In a thrilling development, there’s a new sense of brevity to his forms. Hendrickson paints what he sees, nothing more, nothing less: a fledgling tomato plant under the midday sun; a fallen tree in a snow-covered woodlot; an isolated road unfurling into Hoboken. He never rearranges what he sees to fit an idealized view or a conception of the landscape. He is faithful to what nature presents to him. But it would be careless to suggest that his paintings have ever bordered on hyperrealism. Eliciting a sense of space has always seemed to be more important than capturing the likeness of the objects being depicted.

Jersey City Heights

Jersey City Heights, 2007, oil on linen, 20 x 50 inches

Colgate Clock, Afternoon

Colgate Clock, Afternoon, 2009, oil on panel, 10.5 x 14 inches

Hendrickson tends to paint on a modest scale, which he likens to writing a short story. These paintings, unburdened by superfluous detail, simplify the landscape to geometry and hue. From time to time, however, he likes to open up space and paint on a large scale. These works, by contrast, feel more “like an epic novel” to him. Hoboken Panorama, for example, provides a sweeping, all encompassing view of the Mile Square City, which never seems bogged down by minutia.

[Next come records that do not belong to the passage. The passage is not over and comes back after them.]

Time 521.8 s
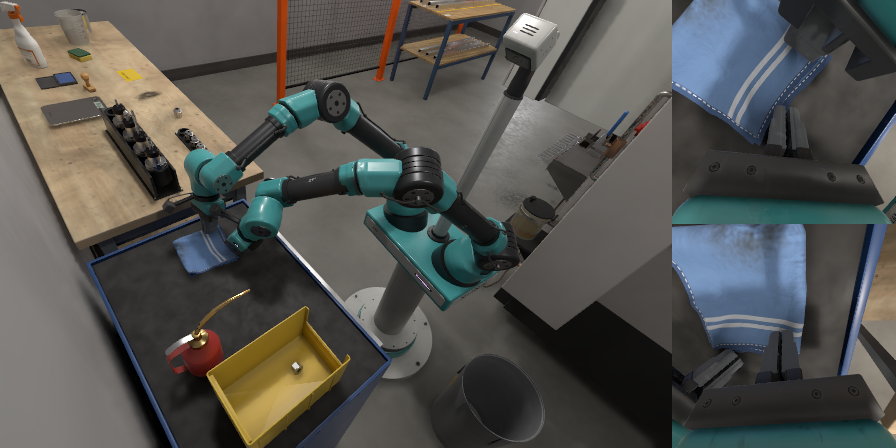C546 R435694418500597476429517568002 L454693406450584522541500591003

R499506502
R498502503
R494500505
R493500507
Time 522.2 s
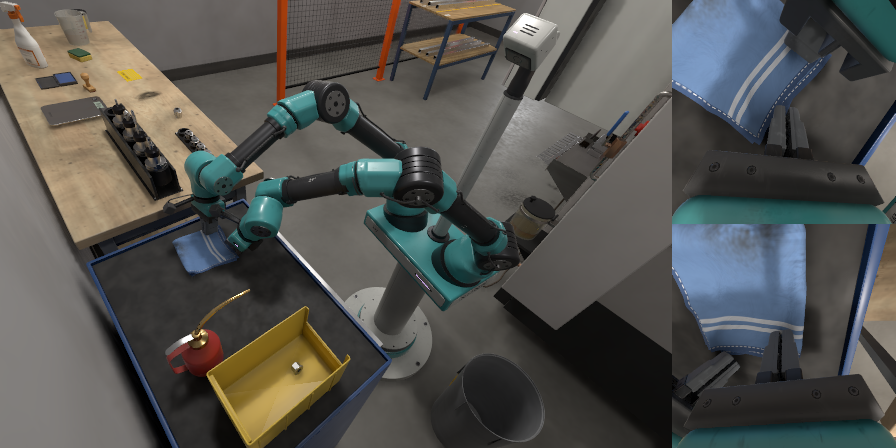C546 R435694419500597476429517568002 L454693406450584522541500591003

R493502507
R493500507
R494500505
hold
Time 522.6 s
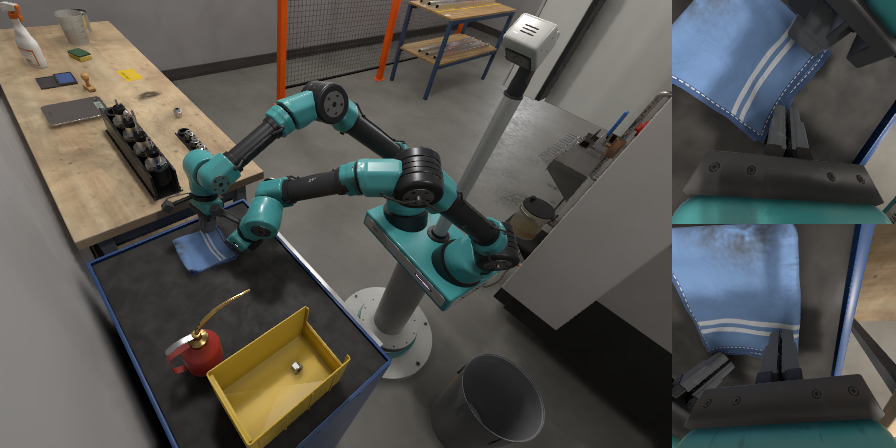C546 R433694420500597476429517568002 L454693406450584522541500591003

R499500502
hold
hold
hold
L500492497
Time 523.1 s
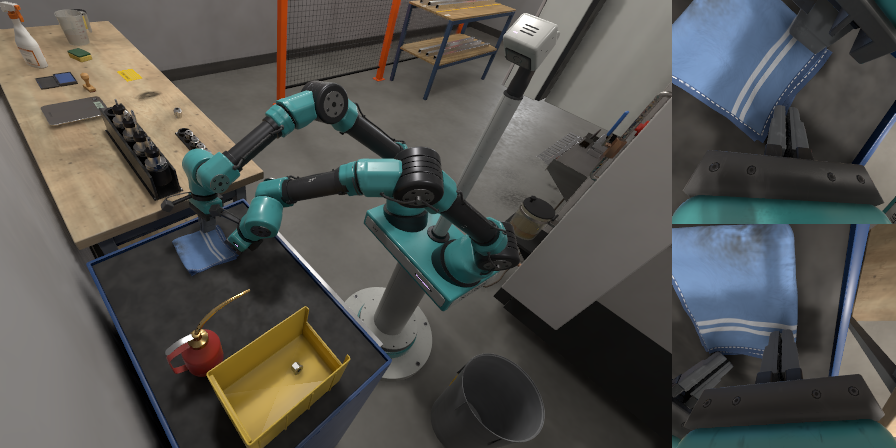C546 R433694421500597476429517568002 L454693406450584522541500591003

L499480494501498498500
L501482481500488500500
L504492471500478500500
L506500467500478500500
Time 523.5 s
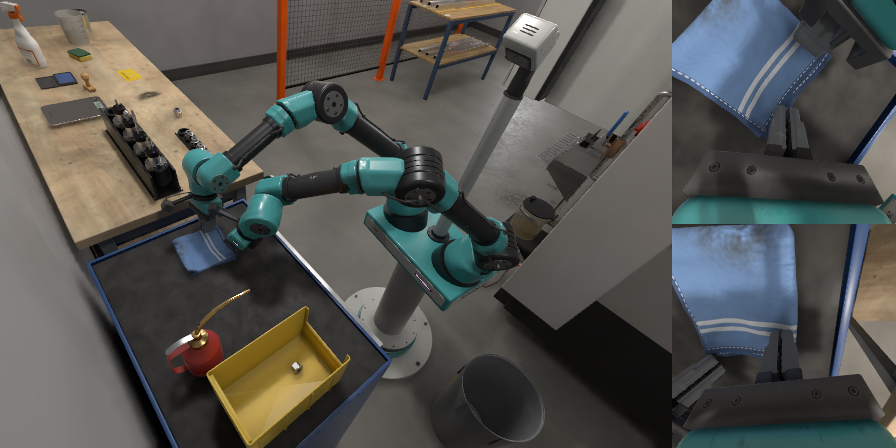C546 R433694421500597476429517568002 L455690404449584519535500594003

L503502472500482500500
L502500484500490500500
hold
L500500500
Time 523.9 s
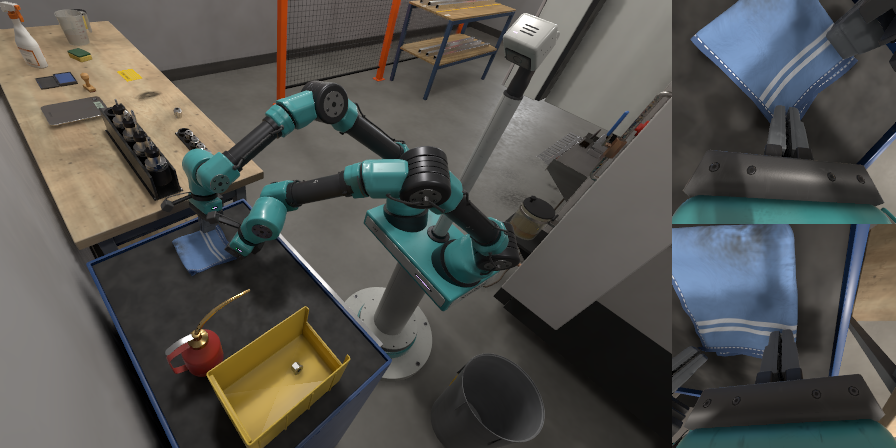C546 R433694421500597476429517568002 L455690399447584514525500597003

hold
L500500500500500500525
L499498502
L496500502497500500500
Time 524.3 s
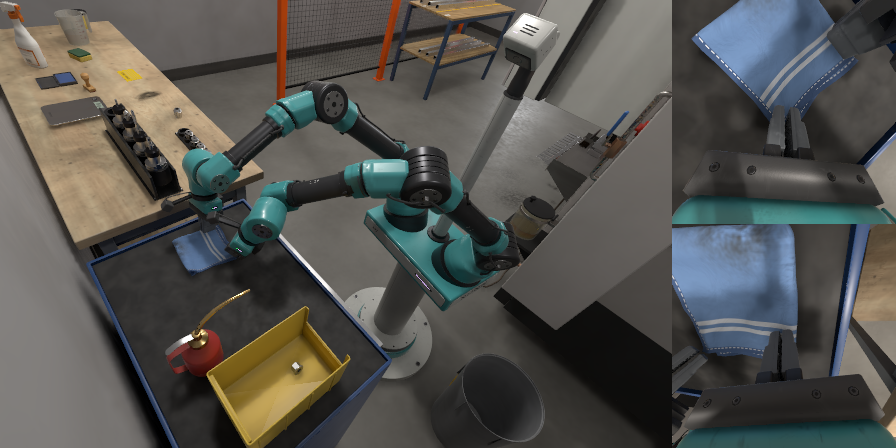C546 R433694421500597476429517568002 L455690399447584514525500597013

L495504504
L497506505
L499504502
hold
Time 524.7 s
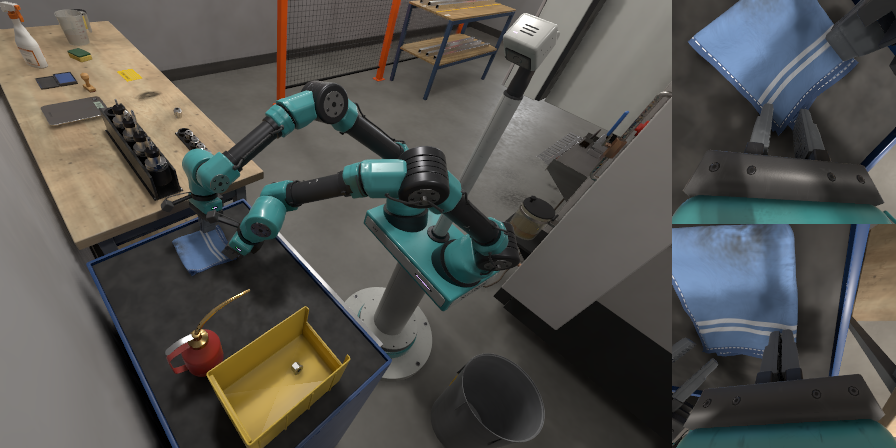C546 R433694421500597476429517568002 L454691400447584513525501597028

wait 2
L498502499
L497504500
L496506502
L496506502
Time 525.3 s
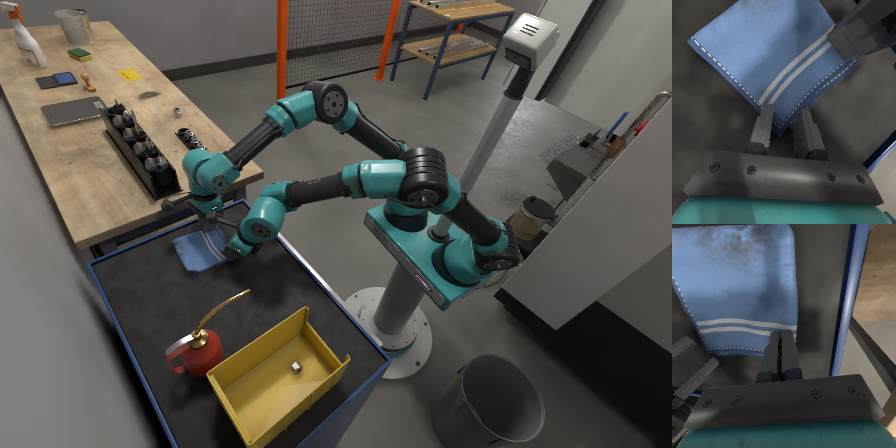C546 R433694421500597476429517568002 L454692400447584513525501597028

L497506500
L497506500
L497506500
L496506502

Intuition, more than emotional connection or convenience, determines what scene he will or will not decide to paint. “This intuition allows me to find landscapes that lend themselves to an interesting abstract arrangement of forms and space,” he remarks.

Woods

Snow woods, 2014, oil on linen, 24 x 26 inches

“I used to really enjoy driving around the metropolis this side of the Hudson, attempting to find my next painting spot. It was like a treasure hunt. It was always the more ordinary that interested me. I never wanted my painting to be overwhelmed by the subject that I was painting. For example, the Manhattan skyline is a very attractive thing to try to paint. But for me, it may be a difficult thing to paint in a way that it doesn’t look like some picture postcard.”

He started painting the landscape in the late 1980s as an undergraduate at American University in Washington, D.C. One of Hendrickson’s professors allowed him to skip class so he could pursue his goal to paint the nearby landscape around the nation’s capital. He has not looked back in 30 years.

Why paint the landscape, and why now?

“It’s an odd thing to be painting the landscape in the present time, but it is something I enjoy doing,” notes Hendrickson. “I think there is a formal visual language that has developed since people have been making [landscapes], and by continuing that tradition, I am connected to something larger than myself.”

Pepacton Inlet

Pepacton Inlet, 2012, oil on linen, 23 x 20 inches

View of Bear Mountain

View of Bear Mountain, 2010, oil on linen

One distinction to be made between his urban and pastoral scenes is temperament. More often than not, the paintings set in and around Bayonne and Jersey City feature nondescript locations: vacant lots, side streets, dead ends. New York City’s skyline appears in many of these works but at a considerable distance, and it is often obstructed by rivers, neighborhoods, and highways. The Big Apple is close but not close enough, more a specter than a thriving metropolis. Per Hendrickson’s eye and hand, the city will always be beyond one’s grasp, leaving viewers to feel as though they’ll never get there.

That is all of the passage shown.